Em cena, Ramos até ensaia uns passos de dança, ao som de uma margem com cinco mulheres que se apresenta ao vivo, sob a direção de Fernanda Maia.
“É uma espécie de realimentação”, afirma Ramos. “Sabor dessa gaudério de que só sabemos juntos, respeitando o tempo interno do outro, seu silêncio. E de que o melhor é preferir a incerteza e o questionamento em vez da certeza fácil e esvaziada.”

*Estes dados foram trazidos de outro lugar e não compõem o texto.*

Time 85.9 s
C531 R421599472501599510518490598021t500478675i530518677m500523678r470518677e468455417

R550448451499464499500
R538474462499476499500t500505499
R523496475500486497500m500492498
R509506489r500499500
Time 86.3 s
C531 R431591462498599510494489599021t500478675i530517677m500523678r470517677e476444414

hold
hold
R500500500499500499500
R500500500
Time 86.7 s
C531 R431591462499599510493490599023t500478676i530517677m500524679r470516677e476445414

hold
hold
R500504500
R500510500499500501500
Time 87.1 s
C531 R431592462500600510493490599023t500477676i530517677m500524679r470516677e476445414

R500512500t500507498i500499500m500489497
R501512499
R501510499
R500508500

Com mais de 140 personagens no currículo, Ramos continua fã ardoroso de telenovelas, ainda que a audiência do gênero venha caindo. “Porquê se pode tachar de fracasso uma romance que atrai a atenção de, pelo menos, 5 milhões de pessoas?”, questiona ele, que credita à junção de três fatores o sigilo de um sucesso, paixão, paixão e suspense.
“Esse mesmo padrão está na minissérie, no streaming, no seriado americano ou inglês. Ou vai me proferir que ‘Breaking Bad’ não é uma espécie de romance?”